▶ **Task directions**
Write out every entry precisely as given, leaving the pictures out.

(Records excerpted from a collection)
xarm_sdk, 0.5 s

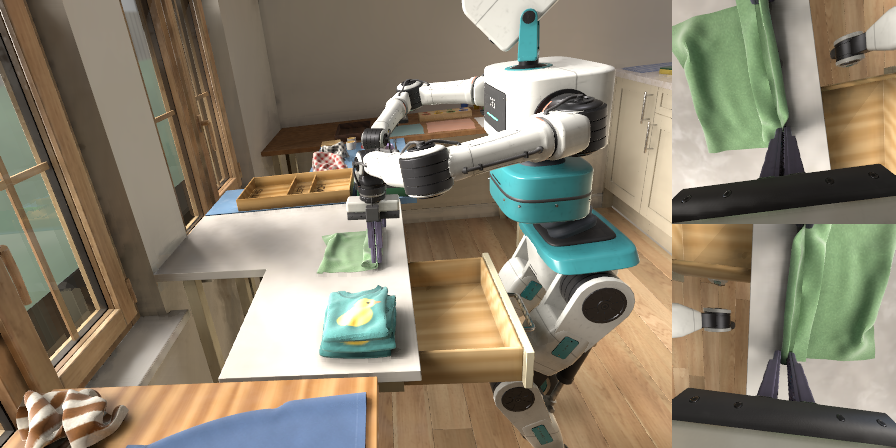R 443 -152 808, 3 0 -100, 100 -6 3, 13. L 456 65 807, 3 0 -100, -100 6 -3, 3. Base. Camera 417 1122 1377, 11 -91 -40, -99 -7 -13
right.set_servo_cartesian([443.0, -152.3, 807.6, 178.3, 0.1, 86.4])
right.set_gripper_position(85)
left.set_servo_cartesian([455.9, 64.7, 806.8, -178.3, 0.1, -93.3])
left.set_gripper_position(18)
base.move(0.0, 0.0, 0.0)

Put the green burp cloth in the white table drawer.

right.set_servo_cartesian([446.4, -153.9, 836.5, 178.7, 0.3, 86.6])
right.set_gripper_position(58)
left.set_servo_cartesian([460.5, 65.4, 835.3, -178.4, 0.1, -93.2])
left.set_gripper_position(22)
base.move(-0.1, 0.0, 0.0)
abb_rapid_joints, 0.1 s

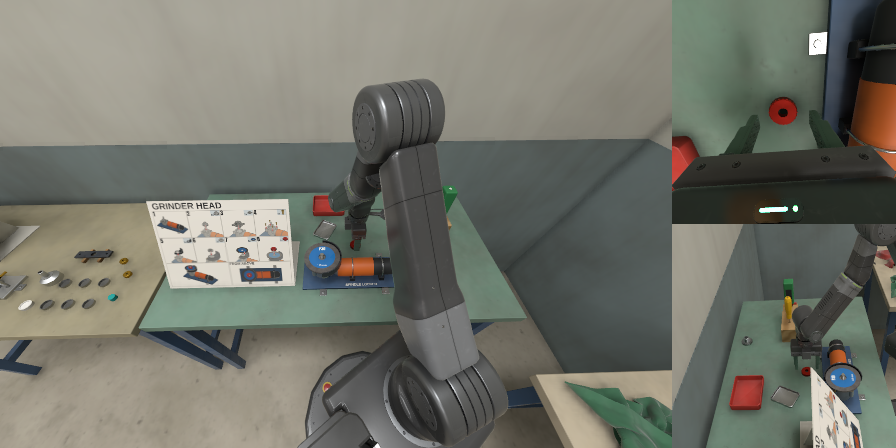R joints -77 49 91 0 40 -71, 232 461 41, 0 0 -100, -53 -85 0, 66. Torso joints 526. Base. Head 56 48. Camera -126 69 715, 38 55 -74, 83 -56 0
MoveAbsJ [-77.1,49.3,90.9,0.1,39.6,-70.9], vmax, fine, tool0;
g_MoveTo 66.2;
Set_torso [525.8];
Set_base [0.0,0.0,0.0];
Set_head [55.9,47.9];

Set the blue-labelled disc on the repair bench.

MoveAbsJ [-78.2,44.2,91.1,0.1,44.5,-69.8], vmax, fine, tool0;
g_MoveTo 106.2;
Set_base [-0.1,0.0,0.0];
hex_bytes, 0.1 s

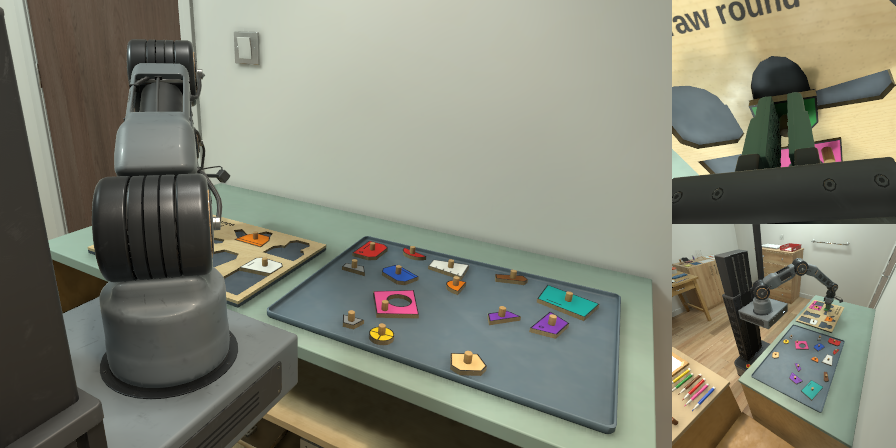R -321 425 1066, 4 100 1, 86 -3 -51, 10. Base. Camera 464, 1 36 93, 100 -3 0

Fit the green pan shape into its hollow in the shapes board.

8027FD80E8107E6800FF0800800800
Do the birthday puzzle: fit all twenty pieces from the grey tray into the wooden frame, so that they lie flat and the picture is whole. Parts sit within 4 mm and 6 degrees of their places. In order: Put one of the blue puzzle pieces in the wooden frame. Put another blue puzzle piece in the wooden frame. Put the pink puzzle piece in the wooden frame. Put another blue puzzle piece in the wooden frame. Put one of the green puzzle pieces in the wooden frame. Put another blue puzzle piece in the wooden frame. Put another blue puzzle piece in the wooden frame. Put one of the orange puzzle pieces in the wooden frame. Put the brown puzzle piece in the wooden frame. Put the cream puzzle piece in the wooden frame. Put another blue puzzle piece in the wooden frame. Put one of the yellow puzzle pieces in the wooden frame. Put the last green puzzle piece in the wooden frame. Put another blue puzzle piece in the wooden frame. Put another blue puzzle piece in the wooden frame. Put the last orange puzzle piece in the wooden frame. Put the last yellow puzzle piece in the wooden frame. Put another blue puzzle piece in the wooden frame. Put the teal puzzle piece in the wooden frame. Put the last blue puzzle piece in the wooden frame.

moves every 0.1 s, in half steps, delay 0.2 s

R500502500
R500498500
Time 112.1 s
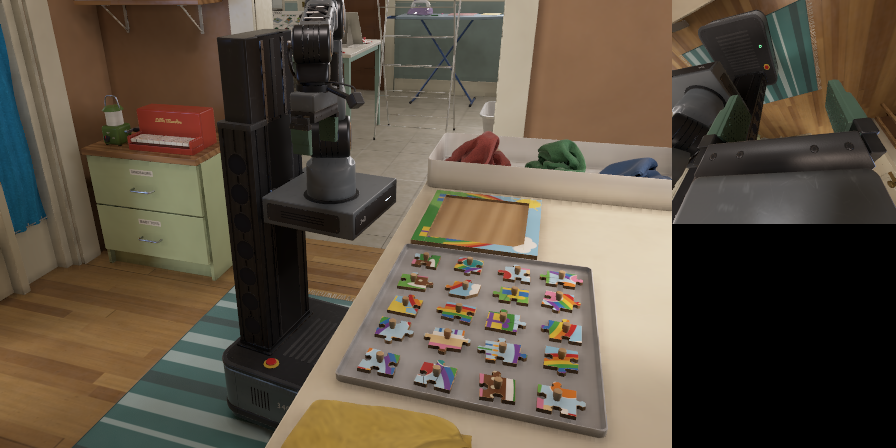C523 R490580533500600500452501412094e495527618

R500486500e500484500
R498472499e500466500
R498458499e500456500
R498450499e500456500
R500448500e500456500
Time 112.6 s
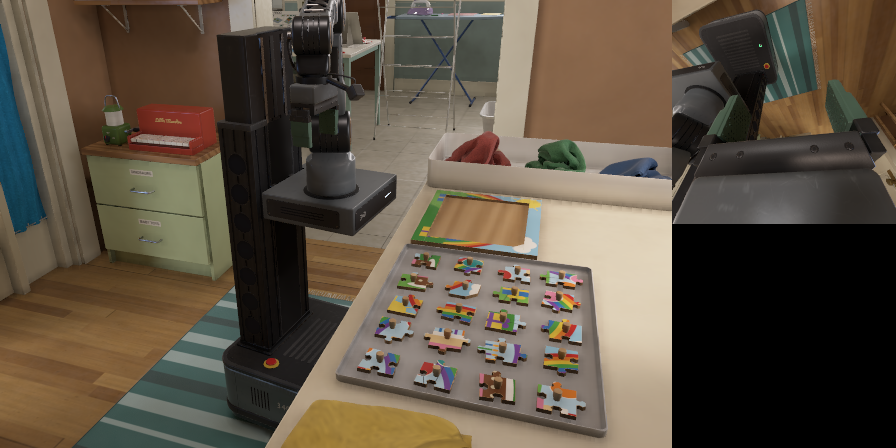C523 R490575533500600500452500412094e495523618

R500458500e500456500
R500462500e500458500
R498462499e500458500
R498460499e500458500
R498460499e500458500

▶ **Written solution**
xarm_sdk, 0.5 s

R 443 -152 808, 3 0 -100, 100 -6 3, 13. L 456 65 807, 3 0 -100, -100 6 -3, 3. Base. Camera 417 1122 1377, 11 -91 -40, -99 -7 -13
right.set_servo_cartesian([443.0, -152.3, 807.6, 178.3, 0.1, 86.4])
right.set_gripper_position(85)
left.set_servo_cartesian([455.9, 64.7, 806.8, -178.3, 0.1, -93.3])
left.set_gripper_position(18)
base.move(0.0, 0.0, 0.0)

Put the green burp cloth in the white table drawer.

right.set_servo_cartesian([446.4, -153.9, 836.5, 178.7, 0.3, 86.6])
right.set_gripper_position(58)
left.set_servo_cartesian([460.5, 65.4, 835.3, -178.4, 0.1, -93.2])
left.set_gripper_position(22)
base.move(-0.1, 0.0, 0.0)
abb_rapid_joints, 0.1 s

R joints -77 49 91 0 40 -71, 232 461 41, 0 0 -100, -53 -85 0, 66. Torso joints 526. Base. Head 56 48. Camera -126 69 715, 38 55 -74, 83 -56 0
MoveAbsJ [-77.1,49.3,90.9,0.1,39.6,-70.9], vmax, fine, tool0;
g_MoveTo 66.2;
Set_torso [525.8];
Set_base [0.0,0.0,0.0];
Set_head [55.9,47.9];

Set the blue-labelled disc on the repair bench.

MoveAbsJ [-78.2,44.2,91.1,0.1,44.5,-69.8], vmax, fine, tool0;
g_MoveTo 106.2;
Set_base [-0.1,0.0,0.0];
hex_bytes, 0.1 s

R -321 425 1066, 4 100 1, 86 -3 -51, 10. Base. Camera 464, 1 36 93, 100 -3 0

Fit the green pan shape into its hollow in the shapes board.

8027FD80E8107E6800FF0800800800
Do the birthday puzzle: fit all twenty pieces from the grey tray into the wooden frame, so that they lie flat and the picture is whole. Parts sit within 4 mm and 6 degrees of their places. In order: Put one of the blue puzzle pieces in the wooden frame. Put another blue puzzle piece in the wooden frame. Put the pink puzzle piece in the wooden frame. Put another blue puzzle piece in the wooden frame. Put one of the green puzzle pieces in the wooden frame. Put another blue puzzle piece in the wooden frame. Put another blue puzzle piece in the wooden frame. Put one of the orange puzzle pieces in the wooden frame. Put the brown puzzle piece in the wooden frame. Put the cream puzzle piece in the wooden frame. Put another blue puzzle piece in the wooden frame. Put one of the yellow puzzle pieces in the wooden frame. Put the last green puzzle piece in the wooden frame. Put another blue puzzle piece in the wooden frame. Put another blue puzzle piece in the wooden frame. Put the last orange puzzle piece in the wooden frame. Put the last yellow puzzle piece in the wooden frame. Put another blue puzzle piece in the wooden frame. Put the teal puzzle piece in the wooden frame. Put the last blue puzzle piece in the wooden frame.

moves every 0.1 s, in half steps, delay 0.2 s

R500502500
R500498500
Time 112.1 s
C523 R490580533500600500452501412094e495527618

R500486500e500484500
R498472499e500466500
R498458499e500456500
R498450499e500456500
R500448500e500456500
Time 112.6 s
C523 R490575533500600500452500412094e495523618

R500458500e500456500
R500462500e500458500
R498462499e500458500
R498460499e500458500
R498460499e500458500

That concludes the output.